Possible later additions:

| Future Area | Possible Additions |
|---|---|
| Better source mapping | source-specific symbols, provider metadata |
| Watchlists | user-selected instruments |
| Reports | generated report metadata and history |
| Macro data | FRED indicators and observations |
| Paper trading | simulated orders, positions and portfolio history |
| Server architecture | PostgreSQL |
| SQL tooling | SQLGate with PostgreSQL |
| Cloud direction | managed PostgreSQL or cloud storage |

SQLGate should be kept for a later PostgreSQL phase.
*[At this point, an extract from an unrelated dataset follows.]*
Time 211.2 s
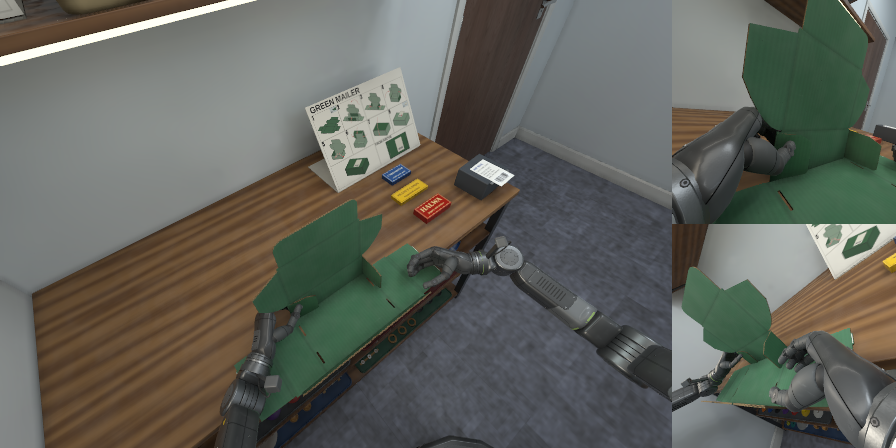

It becomes useful when ARGUS moves toward:

* server-based storage
* stronger database management
* richer metadata
* more stable application state
* user-facing features
* report history
* cloud-ready architecture

Additional metadata such as documentation links, terms links or provider governance fields can also become useful later.

For the first DuckDB phase, these details should stay in research documentation instead of the database schema.

---

## Final Recommendation

ARGUS should start with DuckDB as the first local analytics storage layer.

DuckDB fits the current phase best because ARGUS needs local analytical SQL workflows, not a full server database yet.

The first implementation should store historical market data in an OHLCV-ready structure.

The recommended first data model is:

```text
data_sources
instruments
price_bars
```

Notebook exploration should be the main developer workflow before SQL logic is moved into application code.

The DuckDB CLI can be used for quick inspection.

PostgreSQL and SQLGate should be introduced later when ARGUS moves toward a more product-like or cloud-based architecture.